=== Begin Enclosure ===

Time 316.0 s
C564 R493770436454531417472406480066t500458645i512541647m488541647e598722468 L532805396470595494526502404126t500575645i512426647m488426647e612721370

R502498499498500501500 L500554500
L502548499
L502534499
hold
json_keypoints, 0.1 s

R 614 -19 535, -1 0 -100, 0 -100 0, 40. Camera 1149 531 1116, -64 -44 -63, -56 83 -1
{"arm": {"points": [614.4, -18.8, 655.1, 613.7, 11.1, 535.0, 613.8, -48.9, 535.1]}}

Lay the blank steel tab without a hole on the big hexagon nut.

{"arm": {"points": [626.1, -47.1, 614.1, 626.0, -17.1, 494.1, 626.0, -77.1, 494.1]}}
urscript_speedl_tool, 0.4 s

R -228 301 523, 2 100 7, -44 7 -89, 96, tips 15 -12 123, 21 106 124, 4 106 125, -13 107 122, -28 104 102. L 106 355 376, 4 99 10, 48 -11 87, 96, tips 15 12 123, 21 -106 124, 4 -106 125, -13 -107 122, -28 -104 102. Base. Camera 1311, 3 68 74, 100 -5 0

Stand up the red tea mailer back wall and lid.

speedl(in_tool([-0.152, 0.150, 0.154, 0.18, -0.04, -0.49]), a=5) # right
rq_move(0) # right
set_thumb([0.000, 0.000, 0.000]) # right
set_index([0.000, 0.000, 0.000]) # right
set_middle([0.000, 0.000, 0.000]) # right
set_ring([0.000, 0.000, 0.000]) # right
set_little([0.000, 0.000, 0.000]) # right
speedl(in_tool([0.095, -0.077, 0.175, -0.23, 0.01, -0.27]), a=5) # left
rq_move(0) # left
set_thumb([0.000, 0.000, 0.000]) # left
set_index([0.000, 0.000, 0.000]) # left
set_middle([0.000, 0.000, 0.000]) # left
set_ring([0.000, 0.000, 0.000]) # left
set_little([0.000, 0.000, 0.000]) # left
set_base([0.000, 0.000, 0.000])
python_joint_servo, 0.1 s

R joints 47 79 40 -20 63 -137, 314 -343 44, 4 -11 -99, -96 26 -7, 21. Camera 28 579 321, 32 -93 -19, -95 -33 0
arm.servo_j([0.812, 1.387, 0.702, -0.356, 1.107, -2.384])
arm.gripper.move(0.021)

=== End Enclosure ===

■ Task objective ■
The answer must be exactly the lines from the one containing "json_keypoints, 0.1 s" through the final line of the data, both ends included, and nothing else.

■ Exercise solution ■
json_keypoints, 0.1 s

R 614 -19 535, -1 0 -100, 0 -100 0, 40. Camera 1149 531 1116, -64 -44 -63, -56 83 -1
{"arm": {"points": [614.4, -18.8, 655.1, 613.7, 11.1, 535.0, 613.8, -48.9, 535.1]}}

Lay the blank steel tab without a hole on the big hexagon nut.

{"arm": {"points": [626.1, -47.1, 614.1, 626.0, -17.1, 494.1, 626.0, -77.1, 494.1]}}
urscript_speedl_tool, 0.4 s

R -228 301 523, 2 100 7, -44 7 -89, 96, tips 15 -12 123, 21 106 124, 4 106 125, -13 107 122, -28 104 102. L 106 355 376, 4 99 10, 48 -11 87, 96, tips 15 12 123, 21 -106 124, 4 -106 125, -13 -107 122, -28 -104 102. Base. Camera 1311, 3 68 74, 100 -5 0

Stand up the red tea mailer back wall and lid.

speedl(in_tool([-0.152, 0.150, 0.154, 0.18, -0.04, -0.49]), a=5) # right
rq_move(0) # right
set_thumb([0.000, 0.000, 0.000]) # right
set_index([0.000, 0.000, 0.000]) # right
set_middle([0.000, 0.000, 0.000]) # right
set_ring([0.000, 0.000, 0.000]) # right
set_little([0.000, 0.000, 0.000]) # right
speedl(in_tool([0.095, -0.077, 0.175, -0.23, 0.01, -0.27]), a=5) # left
rq_move(0) # left
set_thumb([0.000, 0.000, 0.000]) # left
set_index([0.000, 0.000, 0.000]) # left
set_middle([0.000, 0.000, 0.000]) # left
set_ring([0.000, 0.000, 0.000]) # left
set_little([0.000, 0.000, 0.000]) # left
set_base([0.000, 0.000, 0.000])
python_joint_servo, 0.1 s

R joints 47 79 40 -20 63 -137, 314 -343 44, 4 -11 -99, -96 26 -7, 21. Camera 28 579 321, 32 -93 -19, -95 -33 0
arm.servo_j([0.812, 1.387, 0.702, -0.356, 1.107, -2.384])
arm.gripper.move(0.021)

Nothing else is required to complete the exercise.